AG Niebüll – Az.: 8 C 259/12 – Urteil vom 13.12.2012

1. Die Klage wird abgewiesen.

2. Die Kosten des Rechtsstreits werden dem Kläger auferlegt.

3. Das Urteil ist vorläufig vollstreckbar. Dem Kläger wird nachgelassen die Vollstreckung wegen der Kosten gegen Sicherheitsleistung in Höhe von 110% des zu vollstreckenden Betrages abzuwenden, wenn nicht die Beklagten vor der Vollstreckung Sicherheit in gleicher Höhe leisten.

Tatbestand

Der Kläger verlangt von den Beklagten unter Bezugnahme auf das nachbarschaftliche Verhältnis ein Vorgehen gegen ihre Mieter.

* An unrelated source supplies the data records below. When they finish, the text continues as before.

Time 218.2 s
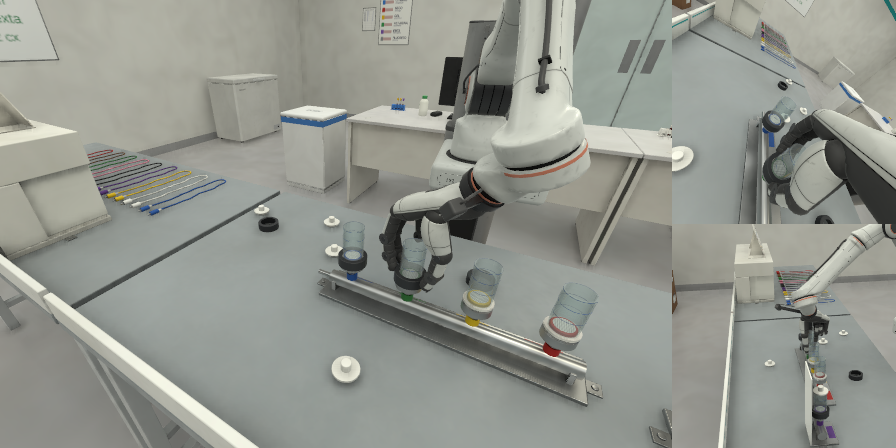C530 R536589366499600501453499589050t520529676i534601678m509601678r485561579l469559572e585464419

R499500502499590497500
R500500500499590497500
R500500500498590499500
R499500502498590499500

Lärmbelästigung und Beleidigungen durch Mieter des Nachbarn
Symbolfoto: Von Koldunova Anna /Shutterstock.com

Der Kläger ist Eigentümer des von ihm selbst genutzten Hausgrundstücks … in … . In unmittelbarer Nachbarschaft liegt das den Beklagten gehörende Hausgrundstück …, welches von den Beklagten an Frau … sowie … vermietet ist, welche das Objekt mit ihren Kindern und Haustieren bewohnen. Der (Kläger nahm Anstoß an dem Erscheinungsbild bzw. Verhalten der Mieter der Beklagten. Wegen einer von ihm wahrgenommenen körperlichen Gewalt gegenüber den zur Mieterfamilie gehörenden Kindern wandte sich der Kläger an das Jugendamt. Zudem schaltete der Kläger die Ordnungsbehörden ein, um auf die Beseitigung von Müllanhäufungen im Bereich des Grundstücks der Beklagten hinzuweisen. Zudem kam es zu mehrfachen Polizeieinsätzen im Zusammenhang mit Streitigkeiten bzw. körperlichen Auseinandersetzungen, an denen die Mieter der Beklagten beteiligt waren. Ohne Erfolg nahm der Kläger vorgerichtlich ein Schiedsmannverfahren gegen die Mieter der Beklagten auf, an welchem auch die Beklagten beteiligt wurden.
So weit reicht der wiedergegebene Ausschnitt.